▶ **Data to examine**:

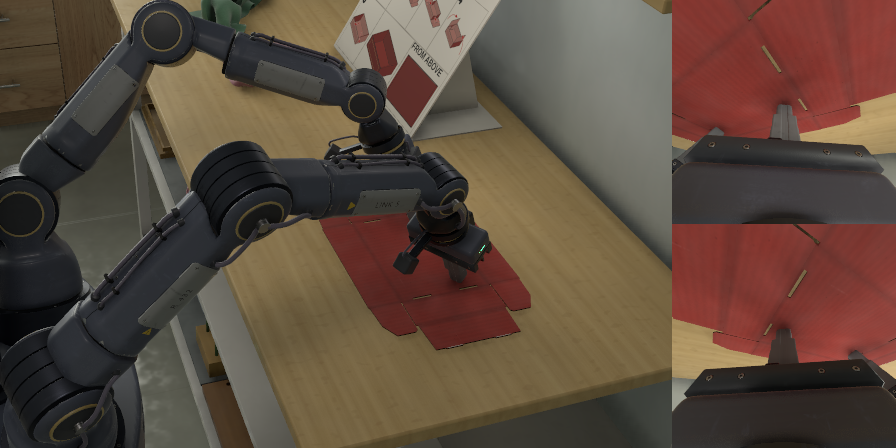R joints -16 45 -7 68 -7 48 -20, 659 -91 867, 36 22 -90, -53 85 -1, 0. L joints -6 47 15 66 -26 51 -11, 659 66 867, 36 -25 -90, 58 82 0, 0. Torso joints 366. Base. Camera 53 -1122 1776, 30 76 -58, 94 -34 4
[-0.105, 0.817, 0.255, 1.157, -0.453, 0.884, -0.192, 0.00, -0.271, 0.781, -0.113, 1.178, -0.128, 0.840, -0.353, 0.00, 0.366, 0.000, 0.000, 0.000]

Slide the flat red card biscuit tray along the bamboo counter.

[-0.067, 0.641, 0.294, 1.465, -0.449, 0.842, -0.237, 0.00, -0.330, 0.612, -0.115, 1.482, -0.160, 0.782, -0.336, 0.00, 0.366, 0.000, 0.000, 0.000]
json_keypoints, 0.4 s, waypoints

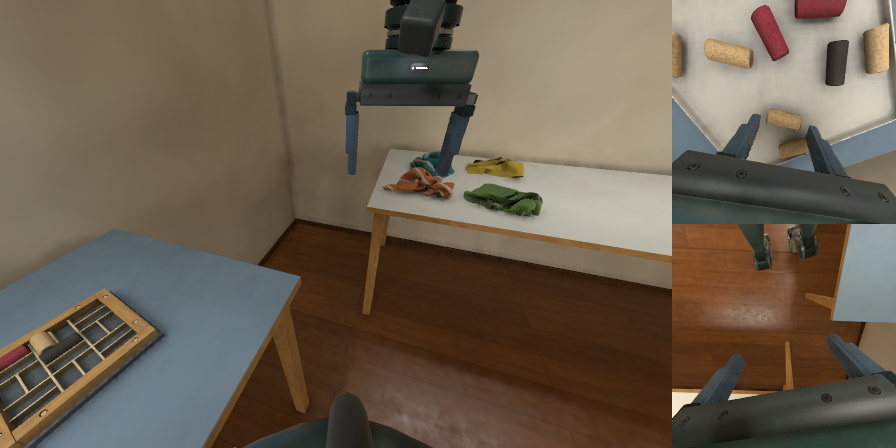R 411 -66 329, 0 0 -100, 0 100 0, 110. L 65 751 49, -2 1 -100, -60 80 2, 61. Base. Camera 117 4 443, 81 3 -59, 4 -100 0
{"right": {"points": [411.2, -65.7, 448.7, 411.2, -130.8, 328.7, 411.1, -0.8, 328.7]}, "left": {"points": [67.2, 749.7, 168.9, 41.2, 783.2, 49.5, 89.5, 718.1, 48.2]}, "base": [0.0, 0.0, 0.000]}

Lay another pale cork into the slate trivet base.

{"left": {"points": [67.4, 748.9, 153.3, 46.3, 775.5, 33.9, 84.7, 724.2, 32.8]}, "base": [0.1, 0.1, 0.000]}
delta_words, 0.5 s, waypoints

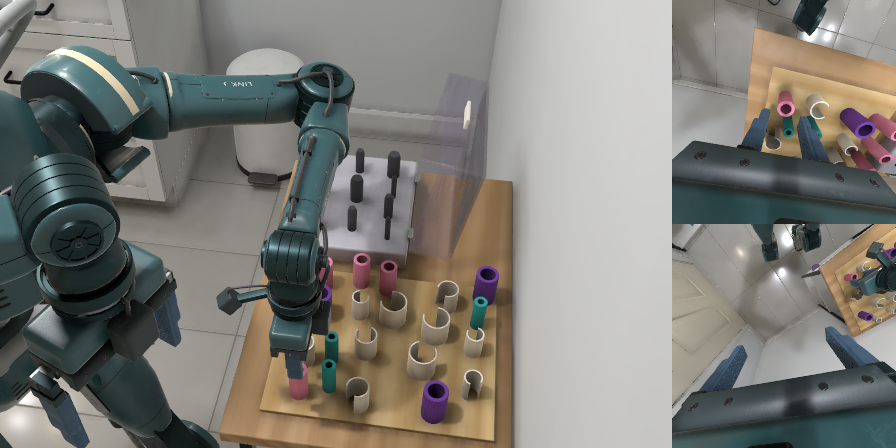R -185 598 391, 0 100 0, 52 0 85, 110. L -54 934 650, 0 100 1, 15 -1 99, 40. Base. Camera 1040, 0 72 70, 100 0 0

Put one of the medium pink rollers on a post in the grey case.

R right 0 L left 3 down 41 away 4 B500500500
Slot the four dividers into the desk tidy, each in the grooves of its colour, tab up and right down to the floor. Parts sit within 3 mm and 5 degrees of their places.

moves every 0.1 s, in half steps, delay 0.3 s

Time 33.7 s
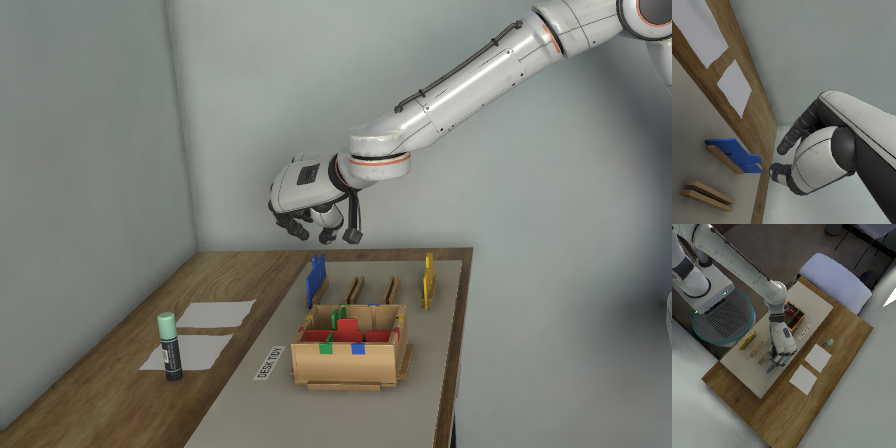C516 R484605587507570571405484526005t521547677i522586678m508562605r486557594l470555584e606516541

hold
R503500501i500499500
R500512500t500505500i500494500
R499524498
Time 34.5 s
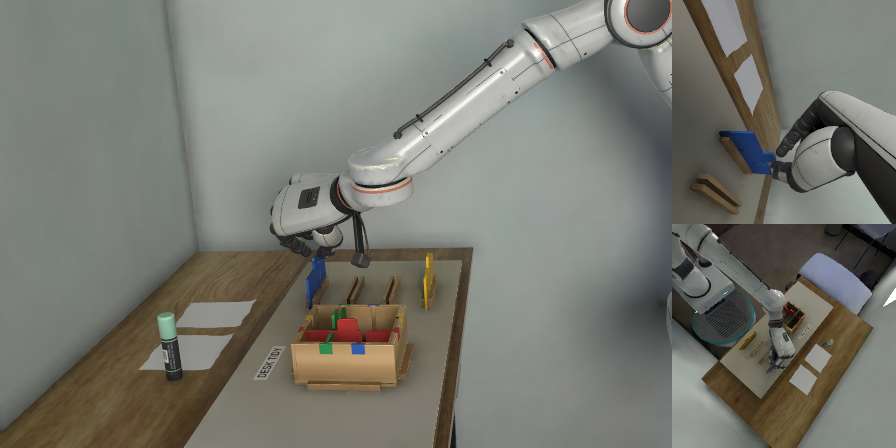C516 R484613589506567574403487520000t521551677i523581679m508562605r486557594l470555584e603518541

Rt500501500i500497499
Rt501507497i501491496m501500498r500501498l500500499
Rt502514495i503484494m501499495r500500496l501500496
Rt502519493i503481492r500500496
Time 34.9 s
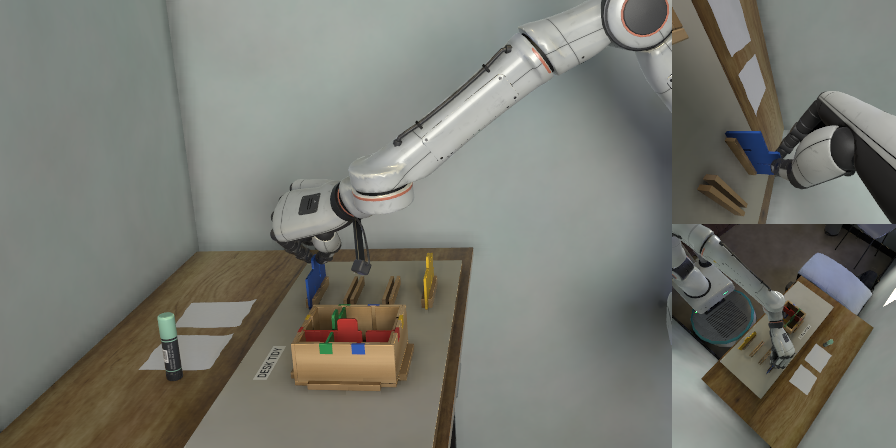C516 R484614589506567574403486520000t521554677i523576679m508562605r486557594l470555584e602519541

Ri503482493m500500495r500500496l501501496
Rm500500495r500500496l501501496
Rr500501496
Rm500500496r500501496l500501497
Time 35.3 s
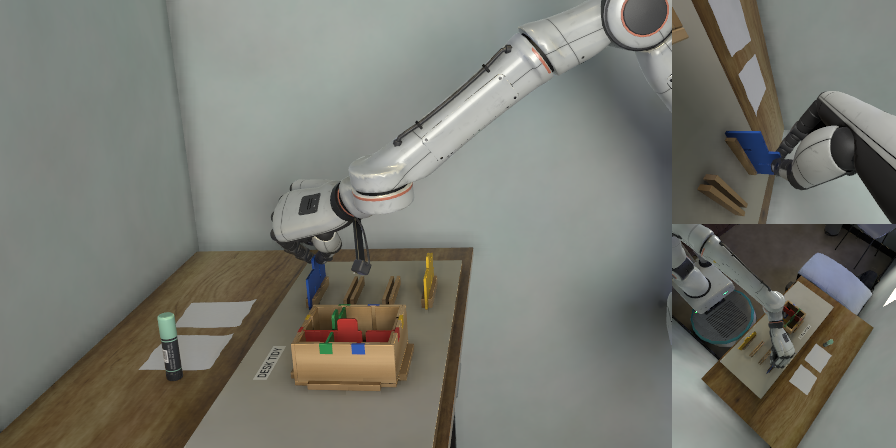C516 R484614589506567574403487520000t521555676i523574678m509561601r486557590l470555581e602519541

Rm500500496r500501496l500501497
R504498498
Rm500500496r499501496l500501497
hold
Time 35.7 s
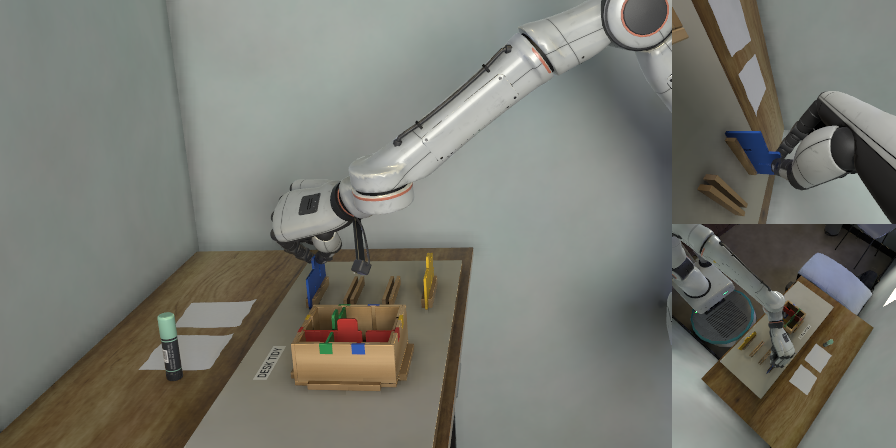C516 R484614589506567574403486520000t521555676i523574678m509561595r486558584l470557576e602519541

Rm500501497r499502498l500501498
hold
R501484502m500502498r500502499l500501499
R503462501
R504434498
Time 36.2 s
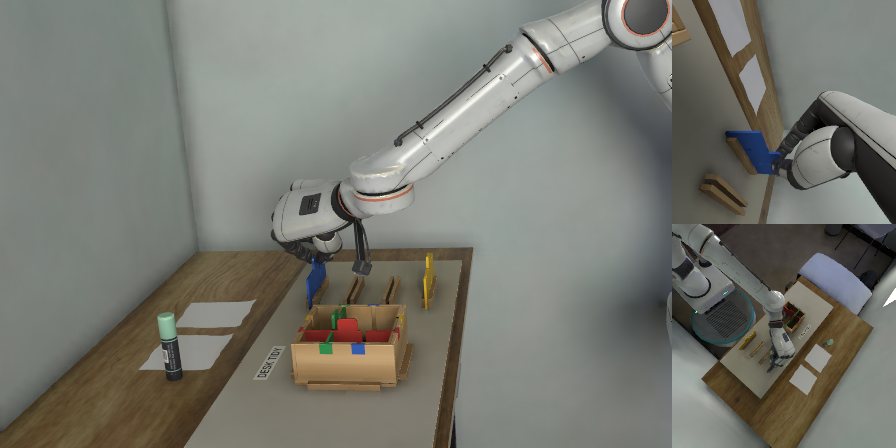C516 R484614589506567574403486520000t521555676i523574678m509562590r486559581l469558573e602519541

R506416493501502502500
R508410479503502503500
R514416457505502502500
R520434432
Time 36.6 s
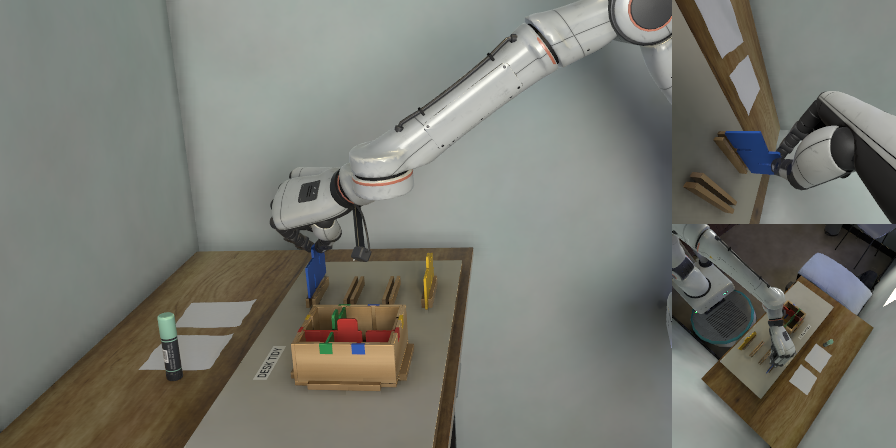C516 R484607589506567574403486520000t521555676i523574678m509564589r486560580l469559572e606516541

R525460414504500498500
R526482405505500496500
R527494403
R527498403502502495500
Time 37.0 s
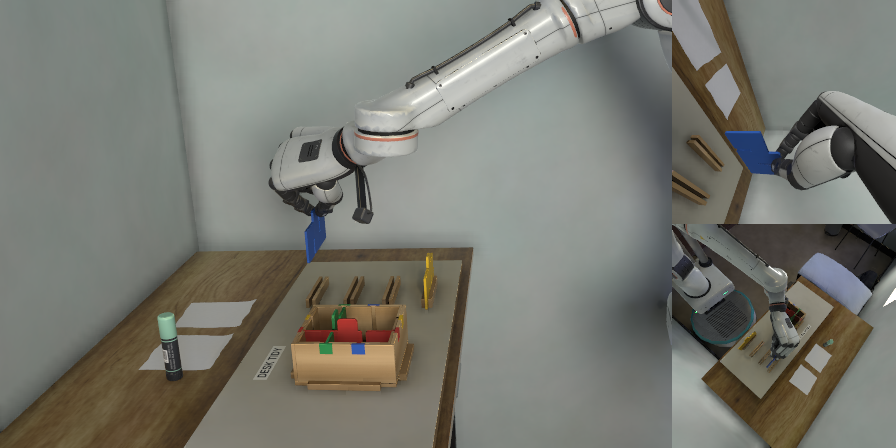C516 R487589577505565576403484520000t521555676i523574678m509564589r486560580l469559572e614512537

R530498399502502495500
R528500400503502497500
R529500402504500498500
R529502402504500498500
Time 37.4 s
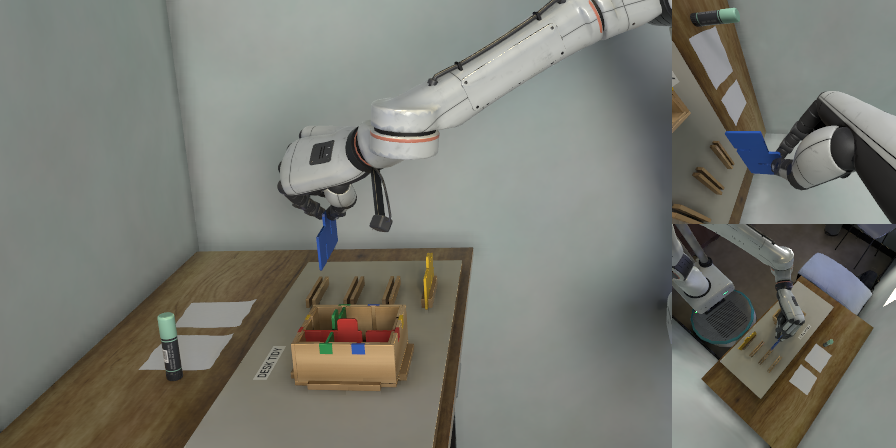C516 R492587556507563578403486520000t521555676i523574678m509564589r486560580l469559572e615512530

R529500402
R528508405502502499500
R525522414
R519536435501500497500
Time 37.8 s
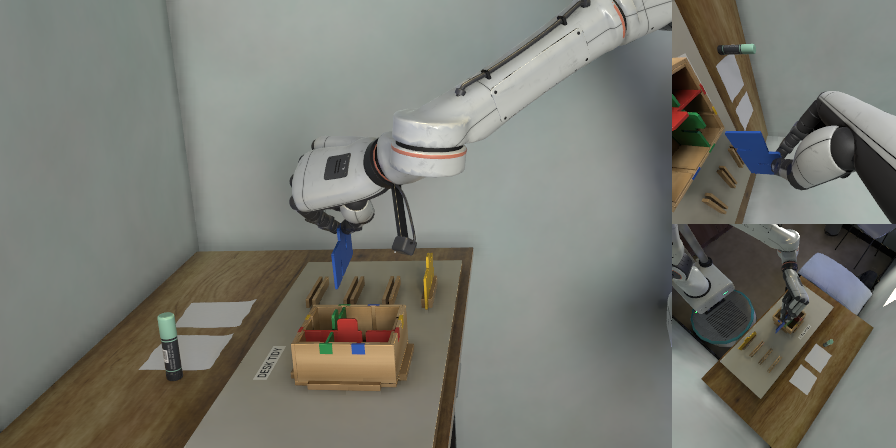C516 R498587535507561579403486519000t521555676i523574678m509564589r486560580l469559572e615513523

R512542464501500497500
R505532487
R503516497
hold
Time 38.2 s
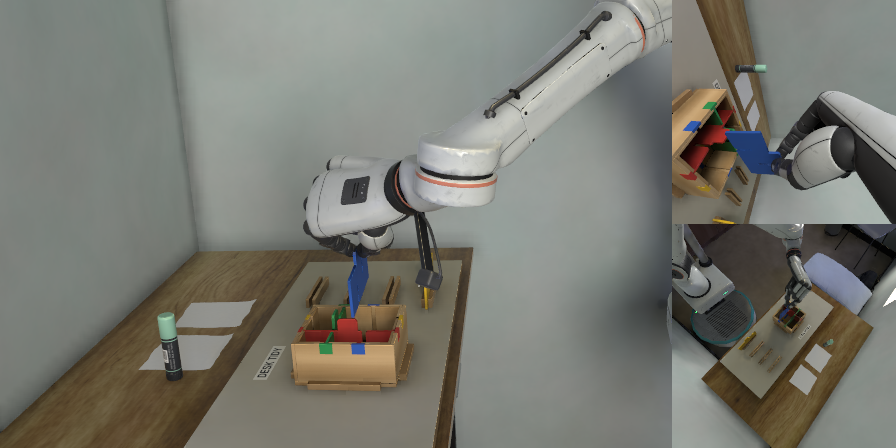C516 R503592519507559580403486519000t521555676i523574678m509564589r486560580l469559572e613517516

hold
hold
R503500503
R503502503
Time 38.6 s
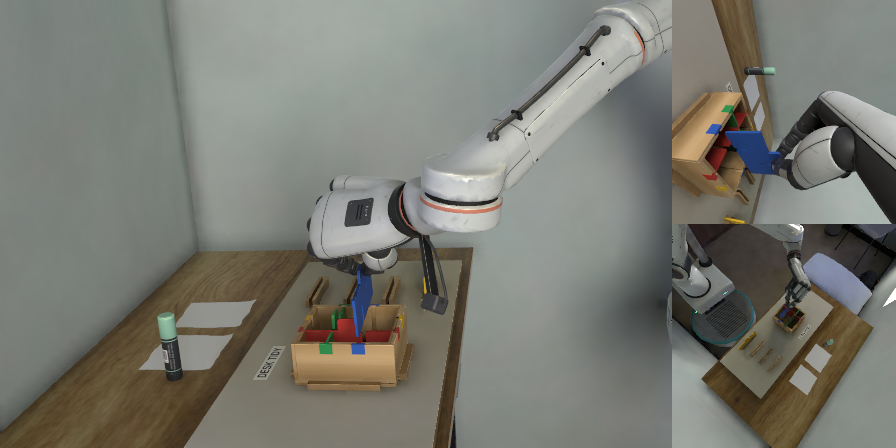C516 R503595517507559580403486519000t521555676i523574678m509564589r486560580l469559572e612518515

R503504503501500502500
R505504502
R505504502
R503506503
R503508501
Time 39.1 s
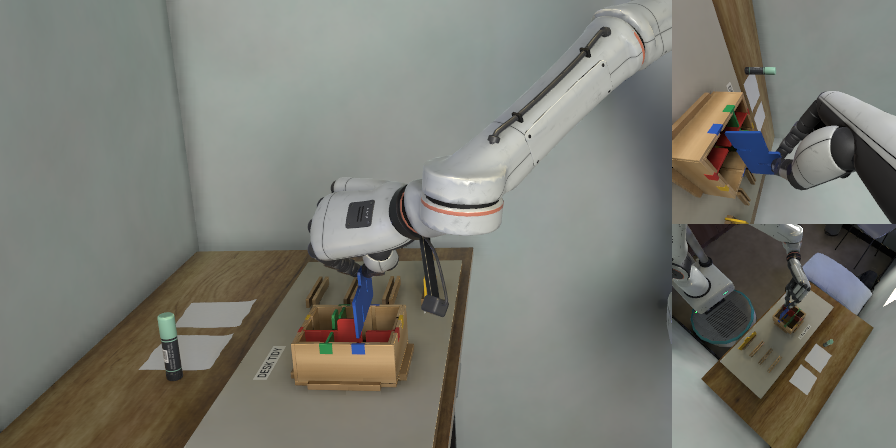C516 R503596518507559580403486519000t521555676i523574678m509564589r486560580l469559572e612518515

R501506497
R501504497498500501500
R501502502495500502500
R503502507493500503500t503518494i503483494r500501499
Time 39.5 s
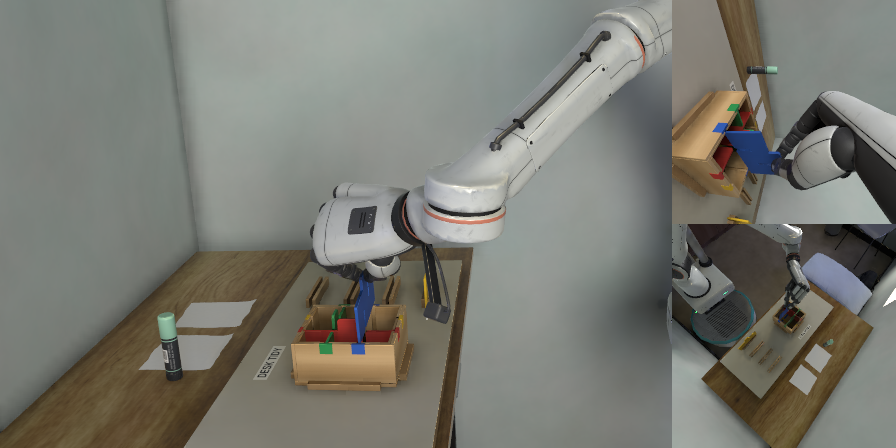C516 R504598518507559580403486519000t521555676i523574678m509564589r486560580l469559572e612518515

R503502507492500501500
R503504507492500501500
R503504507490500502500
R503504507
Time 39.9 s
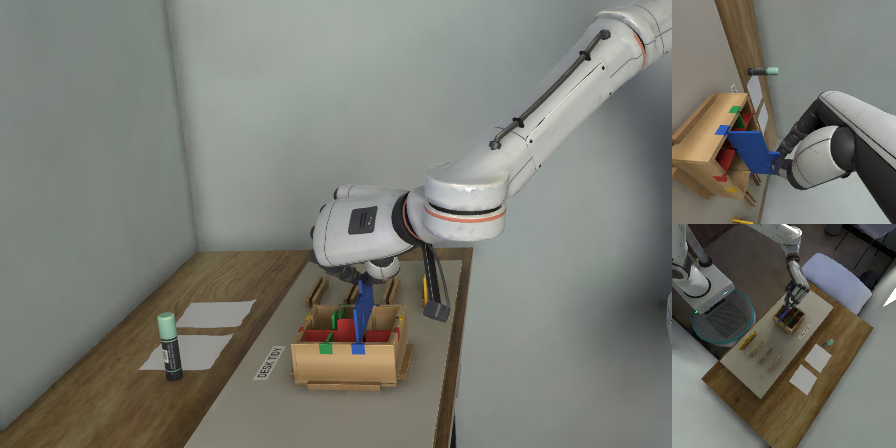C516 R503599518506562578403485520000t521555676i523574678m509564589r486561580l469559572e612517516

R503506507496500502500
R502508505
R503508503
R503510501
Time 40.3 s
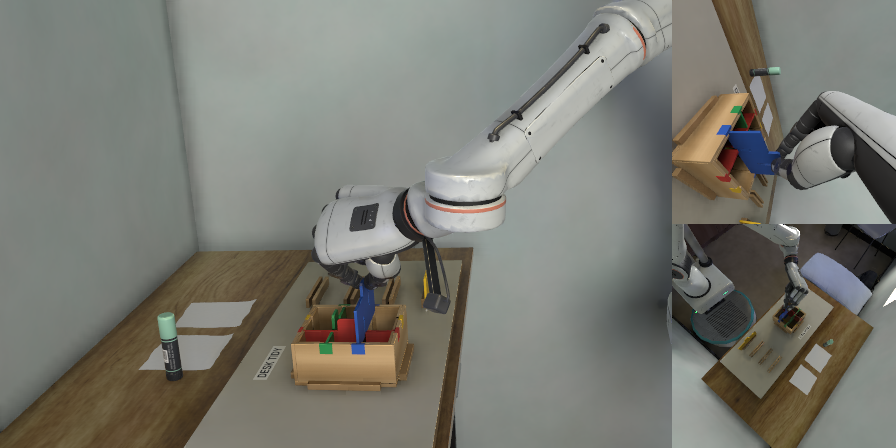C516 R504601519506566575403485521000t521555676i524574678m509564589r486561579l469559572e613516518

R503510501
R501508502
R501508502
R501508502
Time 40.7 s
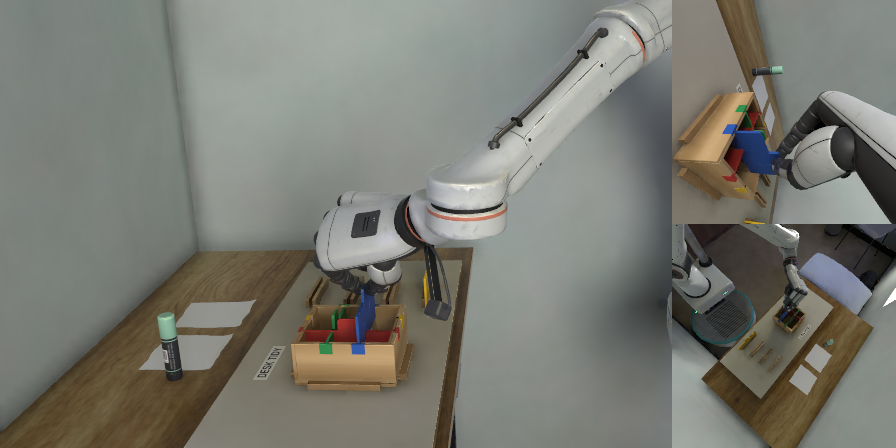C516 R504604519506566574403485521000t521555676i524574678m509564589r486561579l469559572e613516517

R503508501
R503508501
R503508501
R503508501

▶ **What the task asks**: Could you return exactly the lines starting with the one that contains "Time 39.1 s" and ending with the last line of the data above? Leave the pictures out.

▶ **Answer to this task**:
Time 39.1 s
C516 R503596518507559580403486519000t521555676i523574678m509564589r486560580l469559572e612518515

R501506497
R501504497498500501500
R501502502495500502500
R503502507493500503500t503518494i503483494r500501499
Time 39.5 s
C516 R504598518507559580403486519000t521555676i523574678m509564589r486560580l469559572e612518515

R503502507492500501500
R503504507492500501500
R503504507490500502500
R503504507
Time 39.9 s
C516 R503599518506562578403485520000t521555676i523574678m509564589r486561580l469559572e612517516

R503506507496500502500
R502508505
R503508503
R503510501
Time 40.3 s
C516 R504601519506566575403485521000t521555676i524574678m509564589r486561579l469559572e613516518

R503510501
R501508502
R501508502
R501508502
Time 40.7 s
C516 R504604519506566574403485521000t521555676i524574678m509564589r486561579l469559572e613516517

R503508501
R503508501
R503508501
R503508501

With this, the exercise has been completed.